Perceptive young men, such as Mica Wilder, are, indeed, rare to find among the approximate 90,000 full-time LDS missionaries in the various parts of the world today, most in the USA and Canada. Currently the average Mormon missionary usually ends-up baptizing around four struggling Christians into Mormonism during the two years he, or she, spends working full-time for the Mormon Church. Many of the numerous missionaries with whom I worked for 30 years, from 1970 until 2000, compared their missions to full-time jobs, not for Jesus, but for their mission presidents and the church. They are taught by their parents and church teachers from the cradle-up to believe that Jesus’ death only provided freedom from physical death through resurrection by paying only for the transgression of Adam and Eve (Mormon theology stipulates that Adam and Eve did not sin, but merely transgressed the law, doing exactly what the Mormon father-god expected them to do in order to produce the human race). As the Mormon temple endowment emphasizes, the entire process of attaining exalted godhood is the same endlessly repeated rite of passage for every exalted Mormon elder and his wife.
Salvation to Mormons is only “resurrection from the dead,” which, to them, is the only free gift that came through the Mormon savior, the Mormon Jesus. Getting to Mormon heaven, or attaining exalted godhood, requires constant work, repentance, and improvement. Mormons don’t understand and realize that the great white throne of judgment, described by the Apostle John in Revelation 20:11-15, is the last and final resurrection, for those souls who have “not” accepted the grace, the free gift of salvation, of Jesus, but refused during their mortality to follow the admonition of the Savior and his apostles. These souls are the dead, small and great, who shall stand before God, who will not be given a place in heaven according to grace; whose names are not written in the Lambs Book of Life, but in the books that have recorded only the works of these people.

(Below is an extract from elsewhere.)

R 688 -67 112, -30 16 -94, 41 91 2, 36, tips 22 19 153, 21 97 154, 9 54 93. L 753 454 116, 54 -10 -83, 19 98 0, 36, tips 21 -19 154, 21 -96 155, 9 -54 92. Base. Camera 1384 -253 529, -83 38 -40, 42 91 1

Though the saved in Christ Jesus will be caught-up with the Savior according to his blessed grace, those who have sought to get to heaven only through their works, their filthy rags, will be cast into the lake of fire, which is the second death, according to Revelation 20: 14. If they don’t turn from their evil ways to Jesus, these individuals will include nearly all of those people who have sold their souls to the Mormon Church.